这就是我们村,一个青山环绕、泉水涔涔、白云嬉戏的世外桃源般的小山村。

2

童年是美好的,童年的记忆是悠远的,犹如连绵起伏的秦岭山脉一样。   

春天的山野,远远望去如一条绿色的大毡子。树木枝繁叶茂,小草绿的发亮。摘下一片草叶,放在唇边,轻轻一吹,悦耳的声音从嘴里缓缓滑出,换来了伙伴羡慕的眼神。圈了一冬的羊儿上山了,相互追逐的,撒欢跳跃的,闷头吃草的,将欢乐洒在沟沟岔岔、卯卯坎坎。夏日的水透彻清凉,三五成群的孩子,脱的赤条条在水中扎个猛子,溅起一阵阵水花扑到岸上。来个水上漂,徜徉在水中,悠哉悠哉。妈妈害怕宝贝儿子生病,拧着耳朵,把光屁股拉回家,引来大伙一阵哄笑。

山里孩子的玩耍不是上山就是下河,没有像样的玩具,就自创玩具、自找乐子,下河摸鱼是我们最钟情的游戏。蹑手蹑脚蹲在水边,盯着水里游动的鱼儿,摒住呼吸,一条大鱼游过,说时迟那时快,双手一捧,扑了个空。鱼儿尾巴一摆,已钻进了水草中。我们心中窃喜,慢慢将水草拨开,两手并拢向石头下移动,等着鱼儿落网,那只鱼儿机敏,瞬间又消失在另一边水草中,我们悻悻而起,在失望的喜悦中计划再一次围剿。夕阳西下,我将捕获的小鱼用水草穿成一串飞奔回家,母亲将鱼儿清理干净,沾上面粉,放在油锅里煎炸。我围在锅灶边,看着鱼儿渐渐变黄,喉咙里是不断下咽的口水。等到吃在嘴里时,嚼的又慢又仔细,口腔里香味四溢。还有那上树摘柿子、下地拔萝卜、烤玉米棒子等情景,现在光是想想就是满满的快乐。

童年的快乐是五彩缤纷的,又是转瞬即逝的,不经意间小伙伴们都长到了十八九岁,他们陆陆续续地走出了村子,来到大城市,卖干果的、收破烂的、当泥瓦工的……奔波在城市的角角落落,虽然苦点累点,但每天都有收入,生活渐渐好了起来。村里越来越多的人进城了,也带走了孩子,村小学的学生越来越少,最后也因没有学生而关门了。

3

我们村地处偏僻,教学设施落后,且交通不便,没有老师愿意来上课。
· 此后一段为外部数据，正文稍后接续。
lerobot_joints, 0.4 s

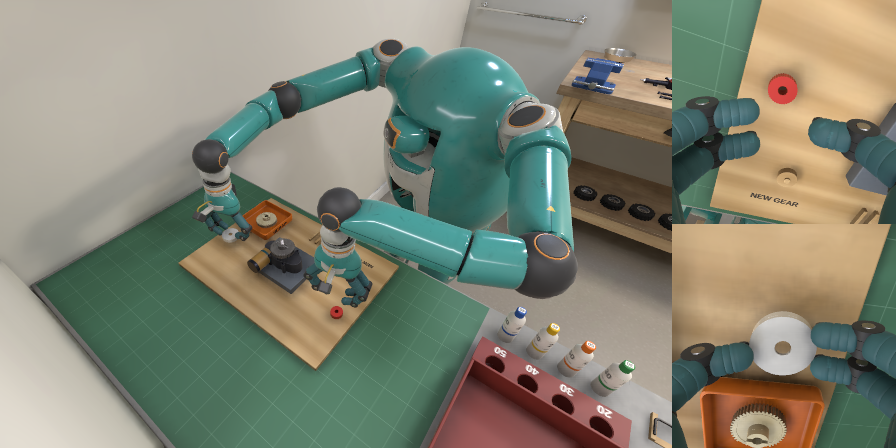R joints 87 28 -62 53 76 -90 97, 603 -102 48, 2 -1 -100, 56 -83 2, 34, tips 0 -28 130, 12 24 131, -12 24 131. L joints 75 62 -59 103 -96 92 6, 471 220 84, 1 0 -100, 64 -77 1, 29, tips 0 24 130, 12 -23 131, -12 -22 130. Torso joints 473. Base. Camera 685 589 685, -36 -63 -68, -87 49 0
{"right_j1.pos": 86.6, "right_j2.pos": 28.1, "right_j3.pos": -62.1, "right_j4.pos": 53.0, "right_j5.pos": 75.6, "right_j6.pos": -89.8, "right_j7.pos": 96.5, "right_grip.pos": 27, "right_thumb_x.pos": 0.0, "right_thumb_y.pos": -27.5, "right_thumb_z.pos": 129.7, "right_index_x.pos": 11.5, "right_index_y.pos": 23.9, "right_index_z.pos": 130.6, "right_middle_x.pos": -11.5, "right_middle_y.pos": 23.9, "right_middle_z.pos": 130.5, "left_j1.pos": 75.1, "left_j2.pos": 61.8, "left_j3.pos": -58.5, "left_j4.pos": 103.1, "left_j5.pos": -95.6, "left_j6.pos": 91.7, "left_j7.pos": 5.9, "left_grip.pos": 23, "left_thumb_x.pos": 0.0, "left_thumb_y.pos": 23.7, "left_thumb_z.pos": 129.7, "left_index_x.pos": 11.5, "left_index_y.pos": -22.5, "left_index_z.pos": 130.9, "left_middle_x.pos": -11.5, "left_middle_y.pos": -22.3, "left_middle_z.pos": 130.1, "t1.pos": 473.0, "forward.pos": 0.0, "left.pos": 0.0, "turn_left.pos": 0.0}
那是1980年我入学时,学校仅有三间土坯房屋,两位民办老师。到了三年级的时候,这两位老师就杳无音信了,无奈调来了邻村的闫老师。清晨,我们早早地来到学校,校门紧闭,同学们便自觉地在路边站成一排,抬头向后山上张望,老鹰在山顶盘旋着盘旋着飞走了,一只野鸡嘶哑一声飞进了树林。太阳老高了,地里干活的人们已经收工了,还是不见老师的影子,“老师不来了!”大家欢呼着跑回了家。断断续续几个月后,闫老师也不见了踪影。此后学校因没有老师关门了,我们也只有回家拔草,砍柴了。
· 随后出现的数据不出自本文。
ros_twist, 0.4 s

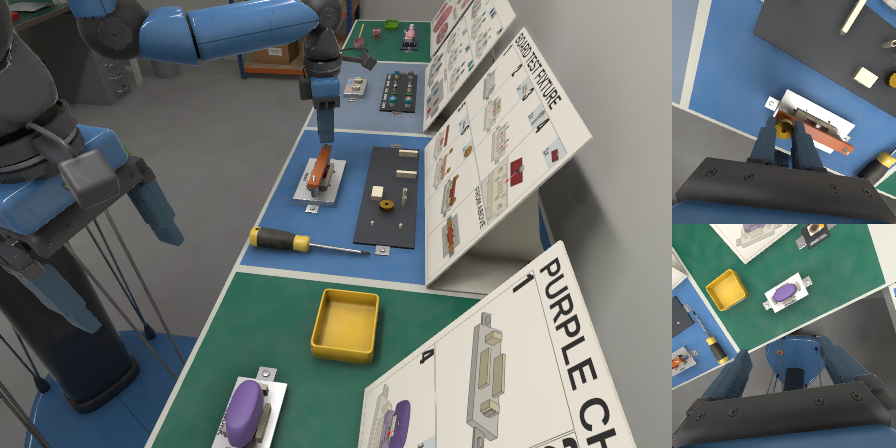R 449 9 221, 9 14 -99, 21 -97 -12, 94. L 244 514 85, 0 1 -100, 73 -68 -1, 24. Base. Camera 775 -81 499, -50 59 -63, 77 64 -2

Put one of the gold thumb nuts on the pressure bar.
胡巨才是第二年九月来到我们村的民办教师,常年以校为家,一个老师一所学校。学校的工作是“麻雀虽小,五脏俱全”,胡老师一天到晚忙个不停。教我们学习语文和数学,还教体育、美术和音乐,这是我们上学以来首次学会画画,学会唱歌,心里非常兴奋。因为有不同年级的学生,所以胡老师采取复式班教学,三个年级在一个教室,他给一个年级上课,其他年级学生写作业。课堂学习失而复得,大家倍感不易,学习更加努力,还学会唱《王二小》等歌曲了,学会了向左右转等动作,从此我们村教育逐渐正规起来。大约持续到2005年左右,村上的孩子陆陆续续转学了,学校因没有学生彻底关门了,工作30多年的胡老师也光荣退休了。
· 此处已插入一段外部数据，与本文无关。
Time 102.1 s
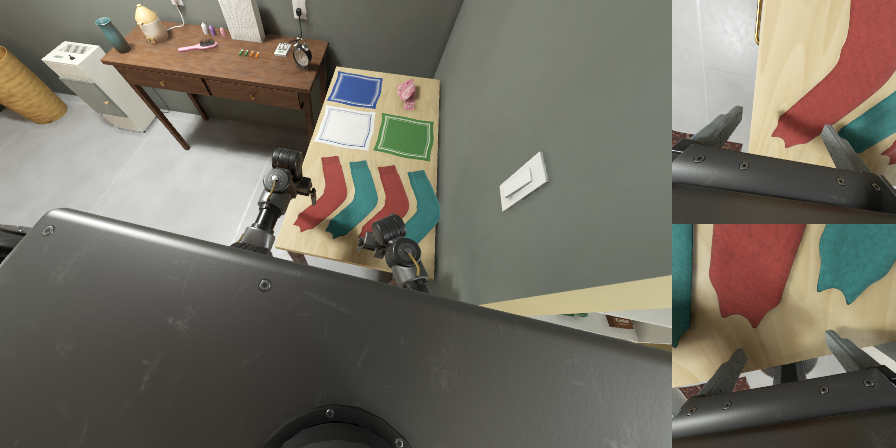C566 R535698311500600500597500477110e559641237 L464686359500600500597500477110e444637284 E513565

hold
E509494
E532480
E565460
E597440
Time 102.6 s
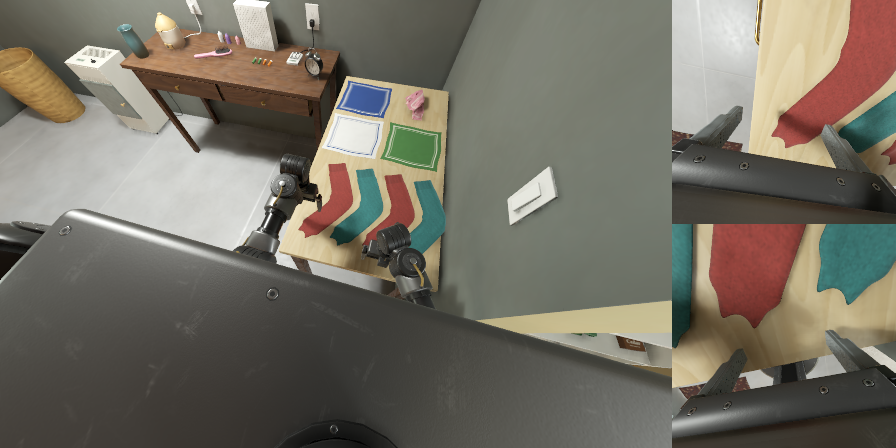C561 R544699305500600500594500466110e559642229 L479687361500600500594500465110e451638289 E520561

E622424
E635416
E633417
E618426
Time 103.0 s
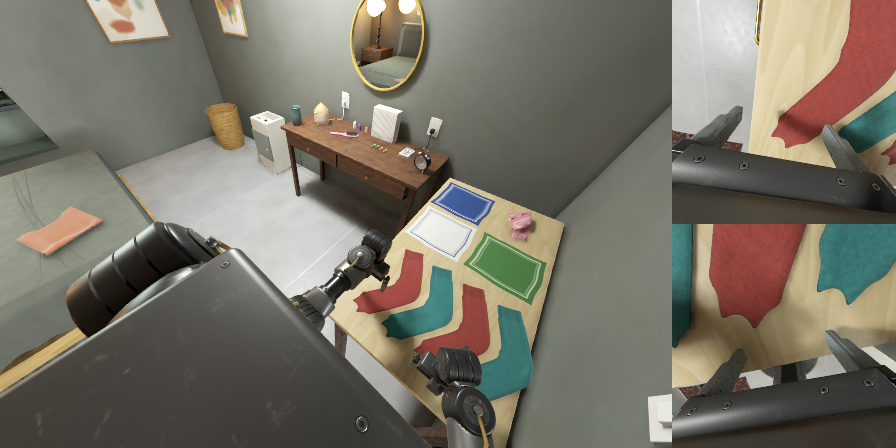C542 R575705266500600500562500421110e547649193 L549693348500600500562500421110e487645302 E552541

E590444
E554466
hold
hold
如今的村小学,远远望去红色的砖瓦房屋檐已塌陷,两颗沧桑的柳树枝叶随风摇曳,高高的旗杆光秃秃地耸立在长满杂草的院子里,黯然失色的大铁门紧闭着。透过门缝,黑板上胡老师的字迹还依稀可见……

4

从九十年代中期开始,村里人外出打工已成规模,三叔是其中最典型的一个打工族。

三叔过生产队长,是村里能人,务农、木匠、铁匠都是一把好手。年轻时一直在家从事养殖业,看到村里人外出打工赚了钱,便眼红了,抛家舍业地去西安贩菜,租住在十里铺村低矮狭小的民房中。每天凌晨三四点钟,骑着人力三轮车到胡家庙蔬菜市场批发菜,转运到永乐路市场零售。春夏秋冬,风吹日晒,天天如此。马路对面,是西安市最热闹的商贸市场康复路,三叔没有时间也没心情去看看,每天一门心思地拉菜卖菜,省吃俭用挣几十块钱,喜怒哀乐都在每晚数票子时。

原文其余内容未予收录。